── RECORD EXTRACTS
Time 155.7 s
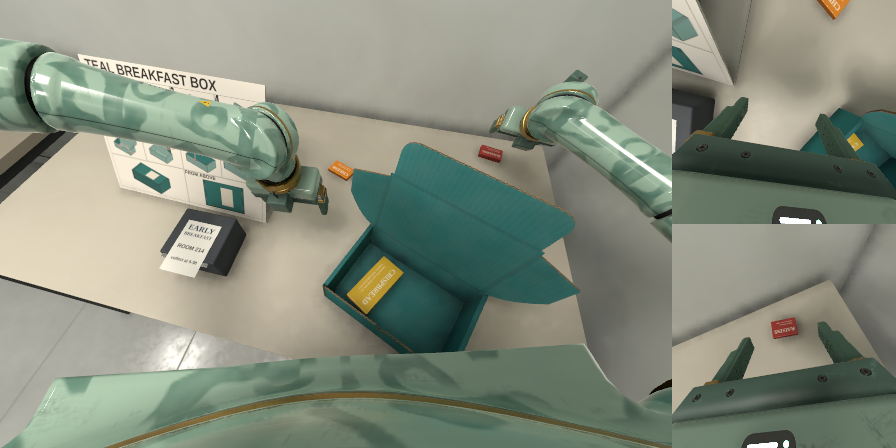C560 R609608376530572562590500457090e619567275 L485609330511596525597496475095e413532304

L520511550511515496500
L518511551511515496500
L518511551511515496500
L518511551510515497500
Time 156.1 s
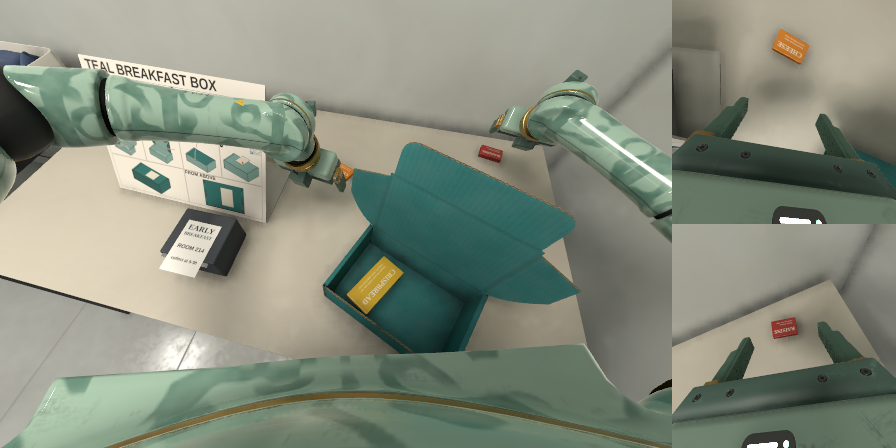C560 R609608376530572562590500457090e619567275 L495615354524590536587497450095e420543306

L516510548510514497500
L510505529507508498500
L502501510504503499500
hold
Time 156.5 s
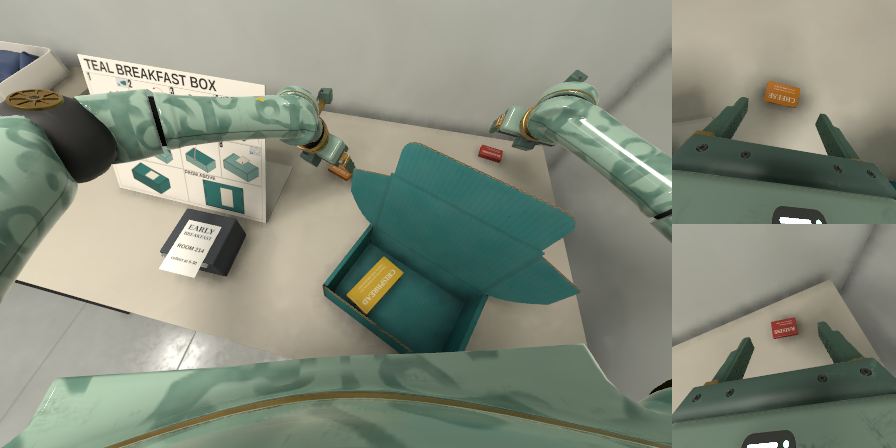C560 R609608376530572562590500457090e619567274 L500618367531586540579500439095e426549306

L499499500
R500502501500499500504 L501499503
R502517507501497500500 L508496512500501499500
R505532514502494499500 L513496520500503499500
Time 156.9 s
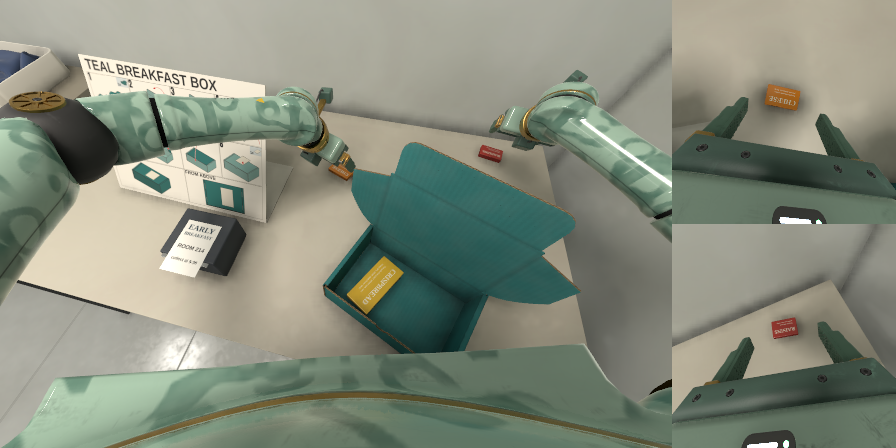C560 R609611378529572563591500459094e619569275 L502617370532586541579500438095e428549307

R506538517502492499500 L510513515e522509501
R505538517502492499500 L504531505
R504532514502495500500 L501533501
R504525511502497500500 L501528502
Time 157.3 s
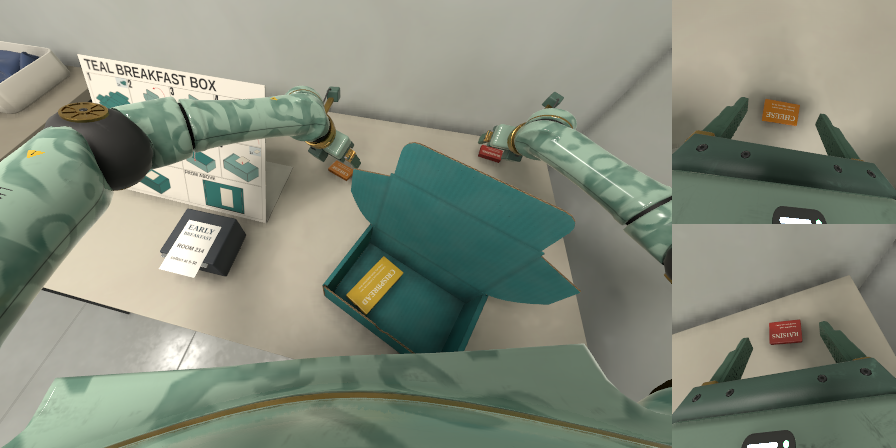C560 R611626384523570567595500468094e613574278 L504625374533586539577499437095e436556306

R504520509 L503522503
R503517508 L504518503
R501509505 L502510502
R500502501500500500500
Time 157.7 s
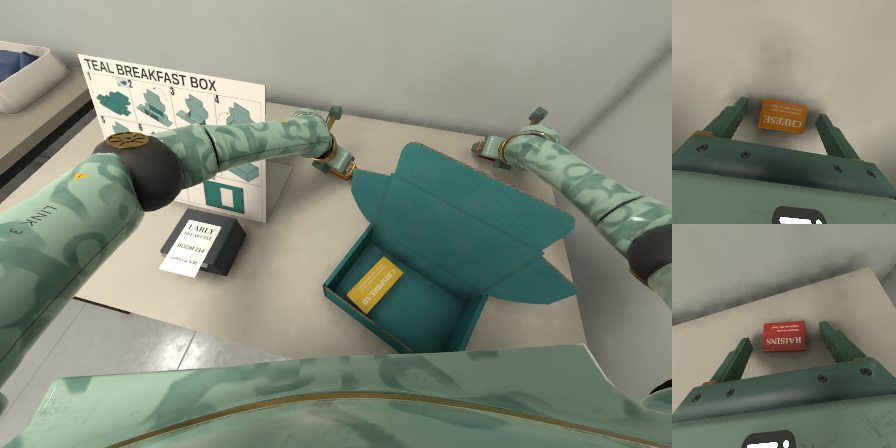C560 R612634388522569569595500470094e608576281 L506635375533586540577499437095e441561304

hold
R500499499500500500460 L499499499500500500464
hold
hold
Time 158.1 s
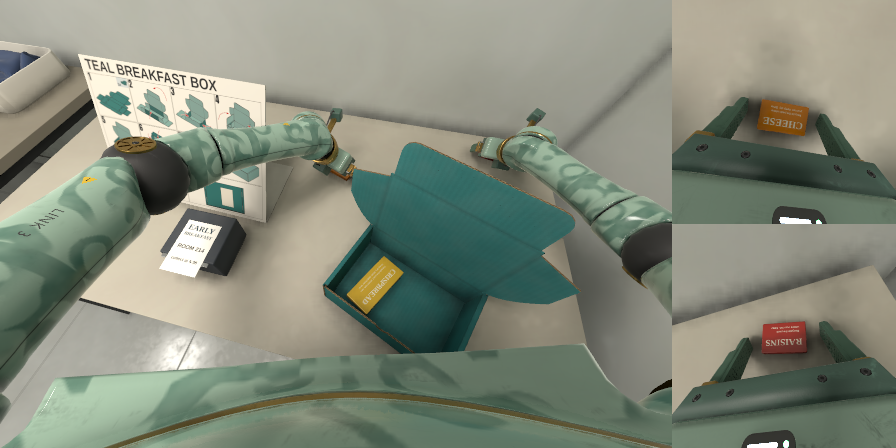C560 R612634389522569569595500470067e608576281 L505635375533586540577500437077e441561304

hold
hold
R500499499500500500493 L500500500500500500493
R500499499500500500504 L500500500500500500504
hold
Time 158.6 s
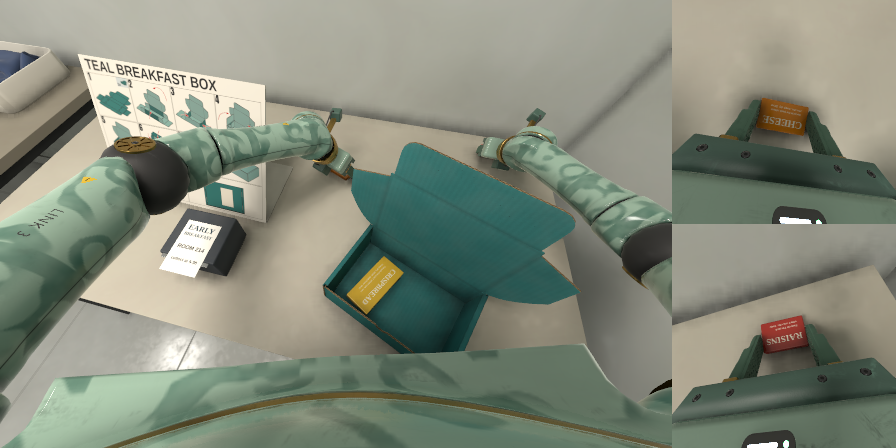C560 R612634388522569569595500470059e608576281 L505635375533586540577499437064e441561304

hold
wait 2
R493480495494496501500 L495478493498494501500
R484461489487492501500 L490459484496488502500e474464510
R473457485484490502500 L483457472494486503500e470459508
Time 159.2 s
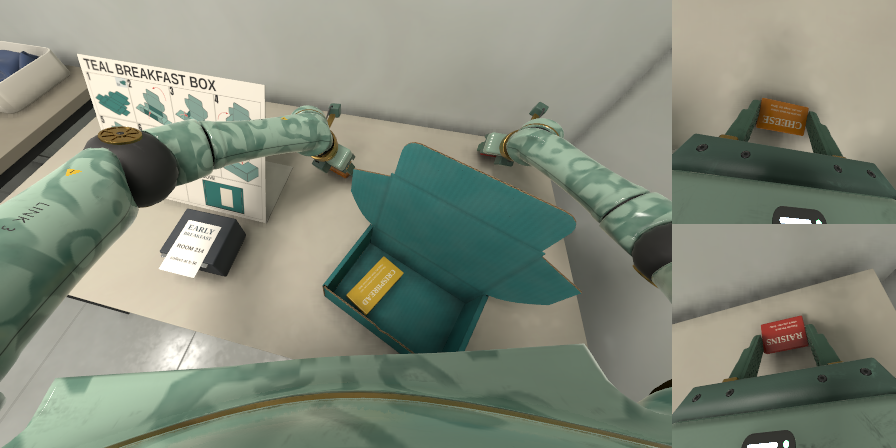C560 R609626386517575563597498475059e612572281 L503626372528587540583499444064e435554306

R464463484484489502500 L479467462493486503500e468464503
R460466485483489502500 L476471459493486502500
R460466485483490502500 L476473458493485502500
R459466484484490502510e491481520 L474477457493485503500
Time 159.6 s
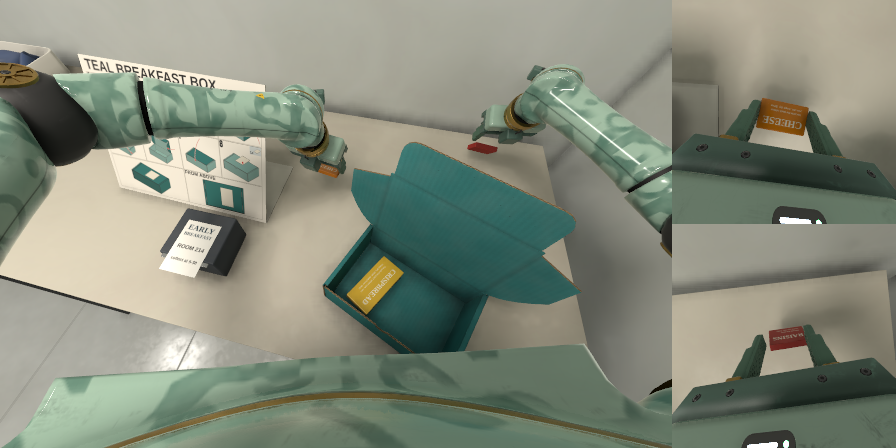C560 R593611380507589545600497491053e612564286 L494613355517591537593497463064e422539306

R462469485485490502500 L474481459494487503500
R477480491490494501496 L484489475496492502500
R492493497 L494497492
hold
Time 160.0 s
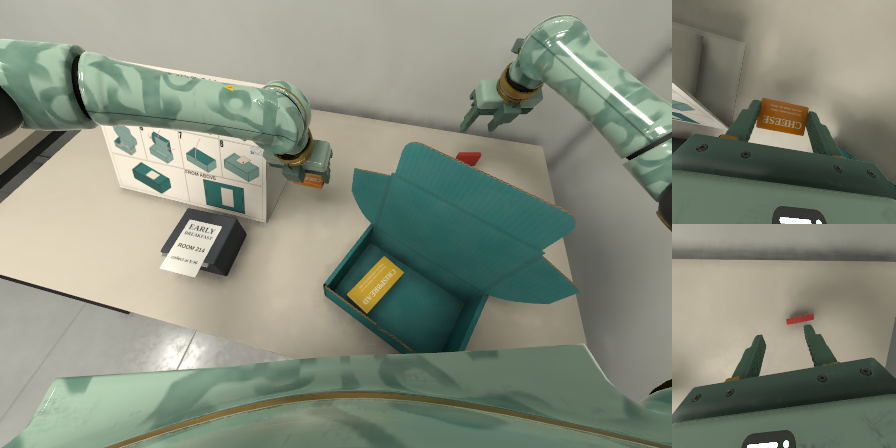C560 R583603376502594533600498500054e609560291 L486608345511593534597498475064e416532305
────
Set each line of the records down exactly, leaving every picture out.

Time 155.7 s
C560 R609608376530572562590500457090e619567275 L485609330511596525597496475095e413532304

L520511550511515496500
L518511551511515496500
L518511551511515496500
L518511551510515497500
Time 156.1 s
C560 R609608376530572562590500457090e619567275 L495615354524590536587497450095e420543306

L516510548510514497500
L510505529507508498500
L502501510504503499500
hold
Time 156.5 s
C560 R609608376530572562590500457090e619567274 L500618367531586540579500439095e426549306

L499499500
R500502501500499500504 L501499503
R502517507501497500500 L508496512500501499500
R505532514502494499500 L513496520500503499500
Time 156.9 s
C560 R609611378529572563591500459094e619569275 L502617370532586541579500438095e428549307

R506538517502492499500 L510513515e522509501
R505538517502492499500 L504531505
R504532514502495500500 L501533501
R504525511502497500500 L501528502
Time 157.3 s
C560 R611626384523570567595500468094e613574278 L504625374533586539577499437095e436556306

R504520509 L503522503
R503517508 L504518503
R501509505 L502510502
R500502501500500500500
Time 157.7 s
C560 R612634388522569569595500470094e608576281 L506635375533586540577499437095e441561304

hold
R500499499500500500460 L499499499500500500464
hold
hold
Time 158.1 s
C560 R612634389522569569595500470067e608576281 L505635375533586540577500437077e441561304

hold
hold
R500499499500500500493 L500500500500500500493
R500499499500500500504 L500500500500500500504
hold
Time 158.6 s
C560 R612634388522569569595500470059e608576281 L505635375533586540577499437064e441561304

hold
wait 2
R493480495494496501500 L495478493498494501500
R484461489487492501500 L490459484496488502500e474464510
R473457485484490502500 L483457472494486503500e470459508
Time 159.2 s
C560 R609626386517575563597498475059e612572281 L503626372528587540583499444064e435554306

R464463484484489502500 L479467462493486503500e468464503
R460466485483489502500 L476471459493486502500
R460466485483490502500 L476473458493485502500
R459466484484490502510e491481520 L474477457493485503500
Time 159.6 s
C560 R593611380507589545600497491053e612564286 L494613355517591537593497463064e422539306

R462469485485490502500 L474481459494487503500
R477480491490494501496 L484489475496492502500
R492493497 L494497492
hold
Time 160.0 s
C560 R583603376502594533600498500054e609560291 L486608345511593534597498475064e416532305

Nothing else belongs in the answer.